Last modified on December 15, 2023, at 07:31

Pro-abortion

Pro-abortion means "favoring the legalization of abortion."[1] Pro-aborts typically support how roughly one million abortions are performed annually in the United States, many at taxpayer expense.[2] Pro-aborts include those who are comfortable with this status quo and who oppose pro-life criticism of it or reform legislation to reduce or eliminate it. Many pro-aborts even seek to increase the number of abortions performed in the United States, and worldwide. Many pro-aborts privately think that abortion is often a good thing, but they rarely admit that publicly as their real position.

Pro-aborts are in liberal denial about how demonic abortionists commit the equivalent of infanticide as late-term abortions, which are more profitable and sometimes even more gratifying to evil people. Infanticide is advocated by some Leftist professors as somehow being morally acceptable.

Elected officials who are pro-aborts are often puppets of abortion clinics, siding with them in every possible way. Pro-aborts were behind the last-minute political ambush of U.S. Supreme Court nominee Brett Kavanaugh with the Kavanaugh smears, because he is viewed as being pro-life.

Each election cycle hundreds of millions of dollars pour into the political campaigns of pro-abort politicians, giving them an enormous financial advantage over pro-life opponents. Despite this, pro-life politicians win a majority of elections.

Euphemism

Pro-aborts often prefer the euphemism "pro-choice" as a way of denying their support, explicit or implicit, for abortion at public expense. Conservatives believe that the label "pro-choice" is a misnomer because the child does not have a choice and pro-aborts typically oppose any choice for the father. Pro-aborts often oppose any choice by pro-life physicians, nurses or pharmacists.
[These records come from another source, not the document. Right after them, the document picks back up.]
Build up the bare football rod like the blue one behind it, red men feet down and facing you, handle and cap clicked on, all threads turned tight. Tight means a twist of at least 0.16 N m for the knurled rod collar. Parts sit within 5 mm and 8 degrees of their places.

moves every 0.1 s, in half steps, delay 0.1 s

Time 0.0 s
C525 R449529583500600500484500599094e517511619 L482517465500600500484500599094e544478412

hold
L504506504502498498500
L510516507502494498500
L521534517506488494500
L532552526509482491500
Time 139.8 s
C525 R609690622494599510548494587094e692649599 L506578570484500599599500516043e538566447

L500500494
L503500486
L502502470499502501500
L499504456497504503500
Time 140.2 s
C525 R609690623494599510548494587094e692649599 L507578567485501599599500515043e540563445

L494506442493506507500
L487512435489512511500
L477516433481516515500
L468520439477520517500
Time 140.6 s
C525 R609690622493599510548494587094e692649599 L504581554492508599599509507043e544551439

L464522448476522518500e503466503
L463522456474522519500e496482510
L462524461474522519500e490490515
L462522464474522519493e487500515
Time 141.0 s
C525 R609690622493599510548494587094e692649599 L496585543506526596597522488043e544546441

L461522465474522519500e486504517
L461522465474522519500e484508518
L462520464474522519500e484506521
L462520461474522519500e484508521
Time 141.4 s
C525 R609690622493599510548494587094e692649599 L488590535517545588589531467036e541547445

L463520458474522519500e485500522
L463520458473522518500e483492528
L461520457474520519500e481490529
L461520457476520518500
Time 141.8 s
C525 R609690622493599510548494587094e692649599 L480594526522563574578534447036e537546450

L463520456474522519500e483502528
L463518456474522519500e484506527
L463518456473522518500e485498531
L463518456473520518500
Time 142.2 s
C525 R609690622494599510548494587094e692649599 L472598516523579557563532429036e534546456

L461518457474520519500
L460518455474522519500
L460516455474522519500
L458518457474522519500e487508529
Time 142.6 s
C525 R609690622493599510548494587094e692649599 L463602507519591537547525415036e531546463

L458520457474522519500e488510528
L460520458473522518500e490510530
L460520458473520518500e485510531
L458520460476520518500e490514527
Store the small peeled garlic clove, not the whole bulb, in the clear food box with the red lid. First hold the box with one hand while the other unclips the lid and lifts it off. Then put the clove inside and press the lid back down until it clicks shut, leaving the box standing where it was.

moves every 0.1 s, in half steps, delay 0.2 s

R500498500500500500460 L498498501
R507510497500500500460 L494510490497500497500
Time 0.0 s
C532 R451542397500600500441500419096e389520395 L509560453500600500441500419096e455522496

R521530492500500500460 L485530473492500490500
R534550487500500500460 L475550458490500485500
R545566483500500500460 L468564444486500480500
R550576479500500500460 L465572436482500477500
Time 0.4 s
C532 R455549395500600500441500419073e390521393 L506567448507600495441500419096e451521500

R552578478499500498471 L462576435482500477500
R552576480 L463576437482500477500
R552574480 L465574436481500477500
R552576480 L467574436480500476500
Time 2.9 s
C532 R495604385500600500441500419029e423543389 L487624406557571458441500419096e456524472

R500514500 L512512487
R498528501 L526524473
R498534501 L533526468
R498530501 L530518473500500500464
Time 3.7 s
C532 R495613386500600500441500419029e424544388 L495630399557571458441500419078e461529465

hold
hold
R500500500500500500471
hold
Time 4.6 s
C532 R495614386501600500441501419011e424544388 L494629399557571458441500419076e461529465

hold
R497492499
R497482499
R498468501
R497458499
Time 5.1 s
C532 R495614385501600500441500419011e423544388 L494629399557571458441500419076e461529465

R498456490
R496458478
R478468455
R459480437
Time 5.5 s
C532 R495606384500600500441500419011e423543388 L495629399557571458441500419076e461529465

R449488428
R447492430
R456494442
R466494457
While NARAL (an organization that advocates legal abortion) supports narrow conscience clauses, it opposes broader clauses that would allow physicans, pharmacists, and employers to refuse to support abortion.[3] Pro-aborts also typically oppose ensuring that women have information about the medical harms, such as increased suicide rates, that result from abortion.[4]

"Pro-choice" hypocrisy

The pro-abortion movement always attempts to justify itself with the term "pro-choice". They claim to support a mother's "choice" to abort her unborn child, but many either don't support even a mother's choice to keep her unborn child or they dismiss occurrences of such as isolated incidents.

In December 2011, a 14-year-old pregnant teen sued several family members for attempting to coerce her into an abortion. Her attorney representing her, Stephen Casey, attested that the girl's cousin was guilty of assaulting her and threatening to beat her if she did not get an abortion. The teen later got a restraining order from her family following the lawsuit.[5]

In February 2013, a 16-year-old pregnant teen from Texas sued her parents for trying to force her to get an abortion. The teen said that her mother invited her paternal grandparents to a bar where her mother suggested slipping an abortion pill through deception. The teen also stated that her father intended to get her an abortion simply because it was his decision, as well as her parents further "punishing" her by taking away her phone, keeping her from school, and taking away her car.[6]

In July 2019, a UK court ordered an abortion to be forced on a 22-week pregnant mother that was mentally disabled. Madame Justice Nathalie Lieven deemed the 22-week old fetus as "not a physical presence", although the ruling was later overturned by a Court of Appeal before the child could be killed.[7]

Examples

  • Planned Parenthood is closely aligned with the pro-abortion side: It performed nearly 135 abortions for every referral for adoption in 2008.[8]

Effects

Pro-aborts have caused abortion rates to be higher in the United States than in comparable European nations.[Citation Needed] For example, the laws concerning abortion are far more protective of the unborn child in Germany and in Israel than in the United States.